Jesús Retana Vivanco
El estanque de los cocodrilos: Historias cortas donde el estanque es la vida y los cocodrilos los protagonistas

Play ball, frase que marca el inicio del juego considerado como el rey de los deportes, y es probable que así sea, aunque algunos futboleros dirían que no. Para mí el béisbol marcó una etapa importante en mi infancia, en mi juventud y en mi madurez, por no usar otro sinónimo.

Escogí el tema para distraernos un poco de la lectura política, las tribulaciones de la vacuna y demás adversidades por las que atraviesa el país.

Yucatán se ha caracterizado por ser un estado beisbolero, así que con agrado recordaré las Inolvidables tardes del beis en la calle donde vivía.

A los nueve años con unos cuantos amigos, armábamos el juego.

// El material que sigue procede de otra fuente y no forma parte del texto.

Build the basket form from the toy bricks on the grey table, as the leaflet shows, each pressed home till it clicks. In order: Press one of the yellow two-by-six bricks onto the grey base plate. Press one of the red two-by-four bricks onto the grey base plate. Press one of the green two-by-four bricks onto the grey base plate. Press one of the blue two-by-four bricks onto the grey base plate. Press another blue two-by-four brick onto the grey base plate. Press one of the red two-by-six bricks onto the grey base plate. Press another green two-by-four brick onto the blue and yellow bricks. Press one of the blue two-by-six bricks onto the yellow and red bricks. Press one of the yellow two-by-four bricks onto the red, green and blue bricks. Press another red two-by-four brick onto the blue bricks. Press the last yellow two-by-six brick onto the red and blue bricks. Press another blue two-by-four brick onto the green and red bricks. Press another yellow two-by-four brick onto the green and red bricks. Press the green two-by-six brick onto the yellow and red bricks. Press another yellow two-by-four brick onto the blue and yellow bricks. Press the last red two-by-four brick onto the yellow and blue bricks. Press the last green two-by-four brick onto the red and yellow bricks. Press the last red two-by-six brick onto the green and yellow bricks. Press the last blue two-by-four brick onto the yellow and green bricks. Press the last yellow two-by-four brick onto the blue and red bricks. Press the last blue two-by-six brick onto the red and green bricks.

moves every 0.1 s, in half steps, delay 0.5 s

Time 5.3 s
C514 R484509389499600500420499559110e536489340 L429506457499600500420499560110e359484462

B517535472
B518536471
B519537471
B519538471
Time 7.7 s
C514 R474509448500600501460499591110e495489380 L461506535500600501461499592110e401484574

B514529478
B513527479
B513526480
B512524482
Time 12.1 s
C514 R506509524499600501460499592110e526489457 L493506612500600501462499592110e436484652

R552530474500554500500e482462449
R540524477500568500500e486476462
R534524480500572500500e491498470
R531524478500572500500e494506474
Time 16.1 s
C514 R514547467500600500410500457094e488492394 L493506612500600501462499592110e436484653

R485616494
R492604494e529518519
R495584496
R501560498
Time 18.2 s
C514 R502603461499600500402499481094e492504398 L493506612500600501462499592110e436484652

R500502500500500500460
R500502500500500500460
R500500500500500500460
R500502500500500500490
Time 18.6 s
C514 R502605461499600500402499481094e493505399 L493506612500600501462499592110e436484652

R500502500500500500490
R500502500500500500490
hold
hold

Bastaba una pelota de esponja de tamaño mediano. Como manopla, las manos; como bate, el puño cerrado. La primera y tercera base, dos coladeras banqueteras; la segunda, un viejo cojín que sacaba Pepe de su casa.

Nuestro equipo tenía a los Novoa, dos hermanos muy buenos que al paso de los años uno de ellos llego a jugar en la Metropolitana, una liga juvenil semillero de buenos peloteros que se jugaba en el entonces Parque del Seguro Social cuando terminaba la Liga Mexicana de Béisbol.

Mis vivencias con este deporte han sido increíbles. De adolescente, ya con manopla y bate, jugábamos en una improvisada liga en el parque 18 de Marzo de la Ciudad de México.

Mi tocayo Chucho, mayor que yo, quien jugaba en la Metro, era nuestro mánager, todos queríamos llegar a jugar como él.

Los años pasaban, el beis me llevó a inscribir a mi hijo en la Liga Olmeca, donde primero fui un aplaudidor papá y los últimos años un nervioso y esmerado mánager.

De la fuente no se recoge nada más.